Last Tuesday, I got a call from another lady informing me about my bill of P1,400. I told her that I had already talked to a Smart caller about it and that I was waiting for Smart's explanation about the bill. She answered that she was calling from a bill collection firm, which was affiliated with so-and-so law office and to whom Smart had endorsed my case, as if I had committed a big crime. I thought, wow!, this lady had presumed that I would freeze in fear if she mentioned a lawyer's name. I told her, with a raised voice, to tell their lawyer to email me about the bill. She told me to go to Smart instead and settle my bill there.

Although a bit busy, I went to Smart-SM Tuesday afternoon. I told a young man who attended to me that I had not used my Smart Money account and found it anomalous that I was being made to pay for a service that I did not get. Before my service contract lapsed, I had been paying my bills each time Smart demanded payment by text. He told me that I should have requested for disconnection to stop the bills payment. “What if I don't pay the bill?” I asked. He answered that I could not get any Smart services in the future.

As I drove home, I realized that Smart could have disconnected our Smart Padala remittance service which was attached to my small travel agency, CPM Travel & Tours. A few days after I told that Smart lady who called me up a week ago that I want Smart to explain why I had to pay for a service that it did not provide, I could not remit money for our regular customer who sends P600 to her husband in Cadiz every now and then.

“It figures,” I told my wife when I arrived home as if I had discovered something of utmost importance. “We failed to remit the money of our customer last week because, I suspect, Smart had cut off our remittance services to force us to pay,” I added. “So what do we do, pay?” my wife asked. “We might be forced to do so,” I said, ruing the fact that we, consumers, are often helpless against the exploitation of big companies.
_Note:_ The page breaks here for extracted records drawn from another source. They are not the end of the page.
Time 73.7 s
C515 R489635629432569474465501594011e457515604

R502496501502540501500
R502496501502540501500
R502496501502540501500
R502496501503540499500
A Smart Padala representative to whom we had brought up our remittance problem promised to see us next week. I expect him to confirm my suspicion. If our problem is not linked to my Smart Money bill, I would wait for Smart to send me the bill by mail so I could formally write to the company about my decision not to pay for a supposed service that was not provided to me.

A month or so ago, I read a news report about President Rodrigo Duterte rebuking Manuel V. Pangilinan of the Philippine Long Distance Co. after the businessman told the new government in a press conference to leave business alone. “Simply recall that you are just a puppet of the foreign-based Salim Group while I am the chosen President of the Republic of the Philippines,” Duterte fired back.

Reports said that the Salim Group is predominantly controlled by Indonesia businessman Antholi Salim whose business interests are represented by Pangilinan's MVP Group, which has a miniscule share in the foreign aggregate. Since then, I haven't read any article about Pangilinan giving unsolicited advice to the new government.

I hope that Duterte's censure of Pangilinan signals a policy shift in the government's dealings with the business sector. Past governments had always been giving private companies so much clout that big firms often exploit not only their customers but also their employees. Governments are supposed to protect the people and regulate businesses.

What happens is that governments often protect businesses and regulate people.